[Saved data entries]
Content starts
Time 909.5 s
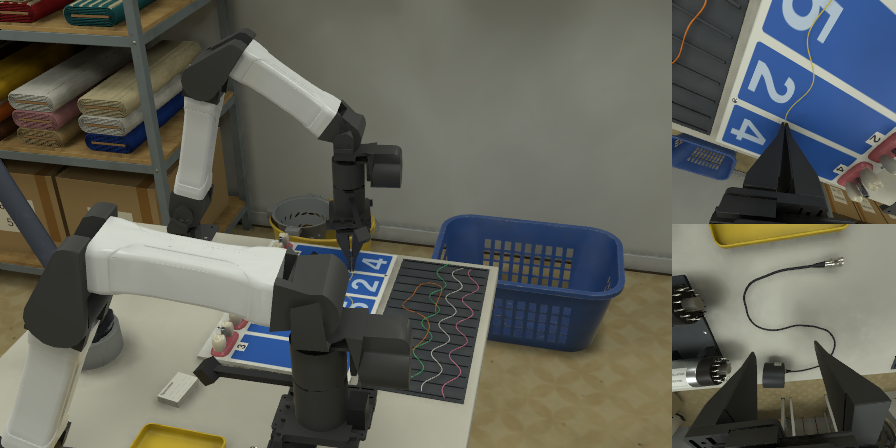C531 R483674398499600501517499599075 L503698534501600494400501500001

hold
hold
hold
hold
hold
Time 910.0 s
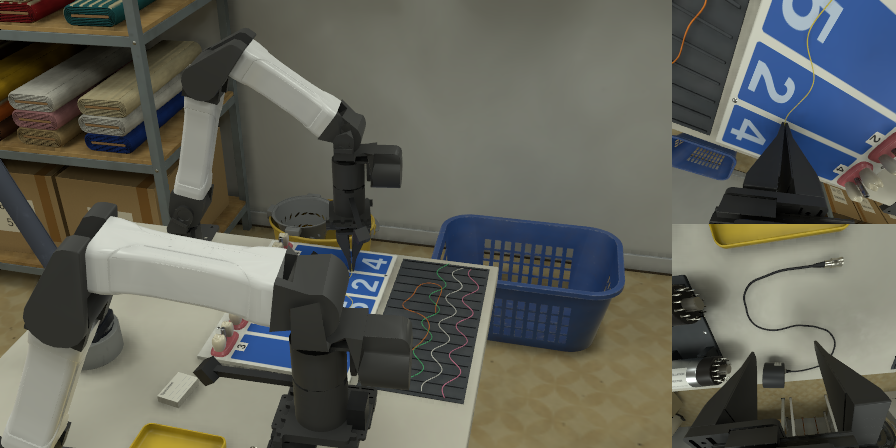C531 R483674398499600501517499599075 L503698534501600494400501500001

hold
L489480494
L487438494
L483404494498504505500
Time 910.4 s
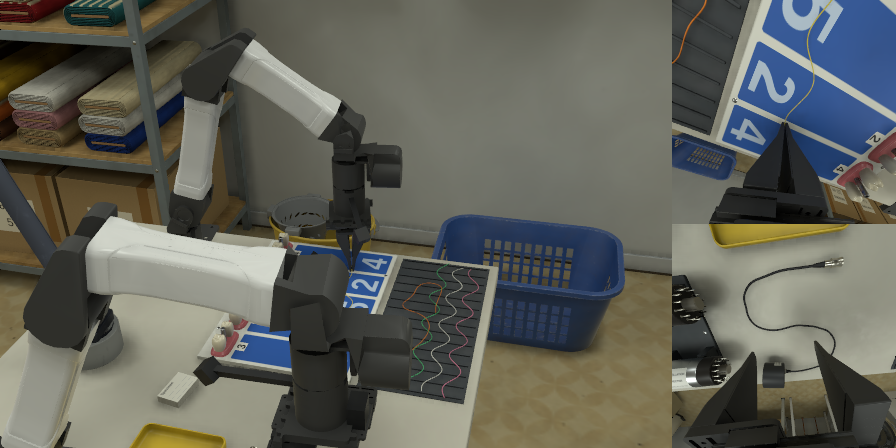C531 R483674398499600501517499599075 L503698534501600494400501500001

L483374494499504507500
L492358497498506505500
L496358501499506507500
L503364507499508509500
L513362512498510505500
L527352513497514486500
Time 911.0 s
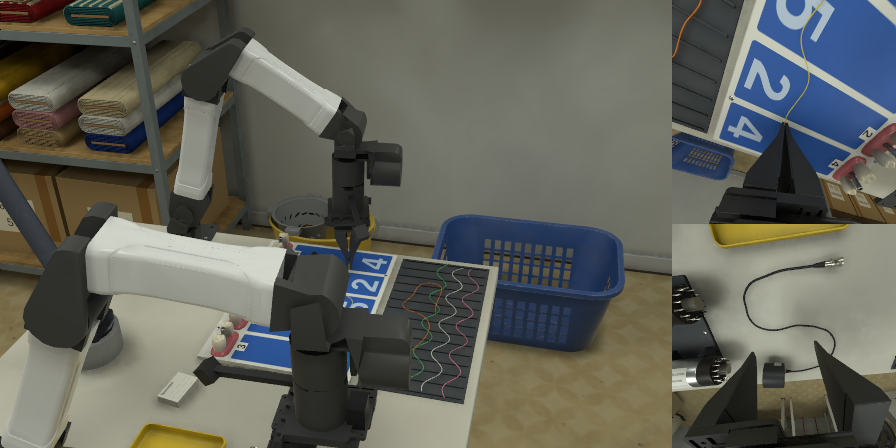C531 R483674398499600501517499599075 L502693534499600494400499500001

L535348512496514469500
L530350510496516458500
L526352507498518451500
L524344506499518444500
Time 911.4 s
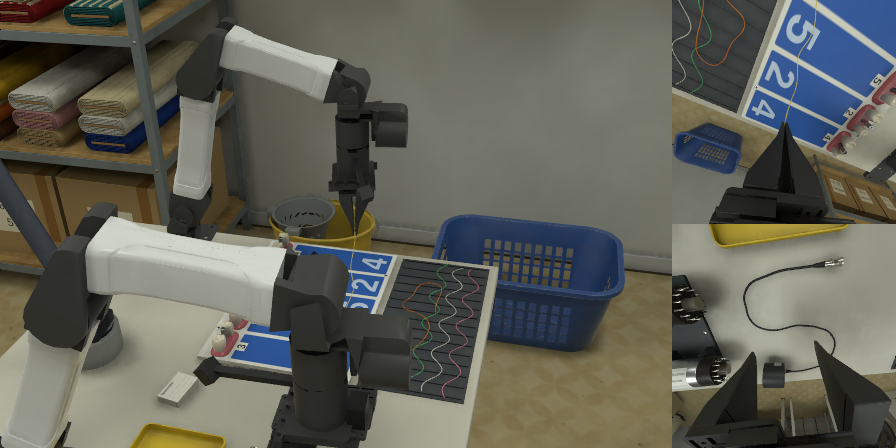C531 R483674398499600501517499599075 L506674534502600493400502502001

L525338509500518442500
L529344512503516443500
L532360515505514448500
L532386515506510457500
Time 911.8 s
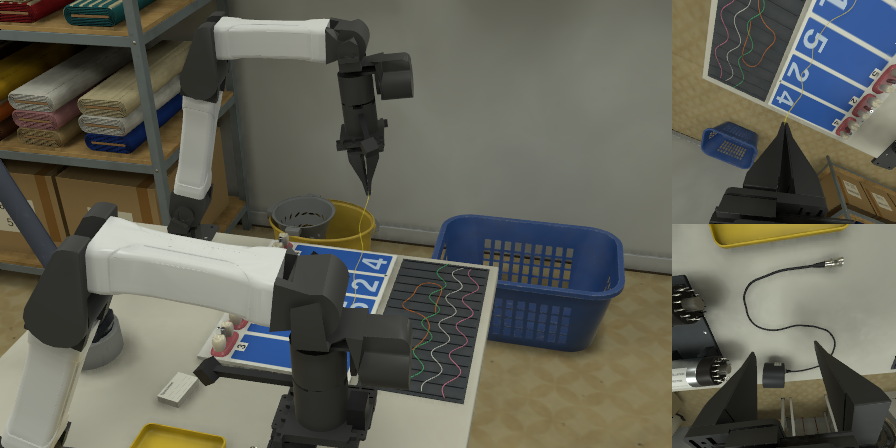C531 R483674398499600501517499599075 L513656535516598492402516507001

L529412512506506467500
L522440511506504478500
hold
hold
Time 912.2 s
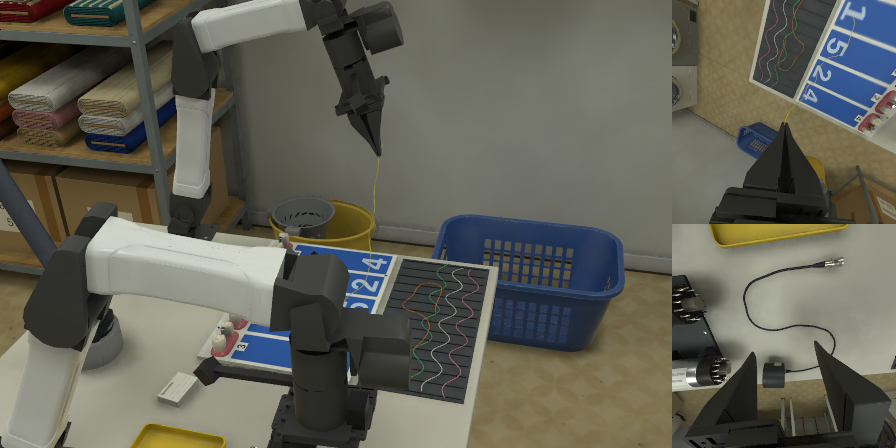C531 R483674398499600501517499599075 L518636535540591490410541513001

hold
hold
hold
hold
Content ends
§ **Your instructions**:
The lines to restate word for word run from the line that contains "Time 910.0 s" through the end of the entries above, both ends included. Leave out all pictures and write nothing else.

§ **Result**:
Time 910.0 s
C531 R483674398499600501517499599075 L503698534501600494400501500001

hold
L489480494
L487438494
L483404494498504505500
Time 910.4 s
C531 R483674398499600501517499599075 L503698534501600494400501500001

L483374494499504507500
L492358497498506505500
L496358501499506507500
L503364507499508509500
L513362512498510505500
L527352513497514486500
Time 911.0 s
C531 R483674398499600501517499599075 L502693534499600494400499500001

L535348512496514469500
L530350510496516458500
L526352507498518451500
L524344506499518444500
Time 911.4 s
C531 R483674398499600501517499599075 L506674534502600493400502502001

L525338509500518442500
L529344512503516443500
L532360515505514448500
L532386515506510457500
Time 911.8 s
C531 R483674398499600501517499599075 L513656535516598492402516507001

L529412512506506467500
L522440511506504478500
hold
hold
Time 912.2 s
C531 R483674398499600501517499599075 L518636535540591490410541513001

hold
hold
hold
hold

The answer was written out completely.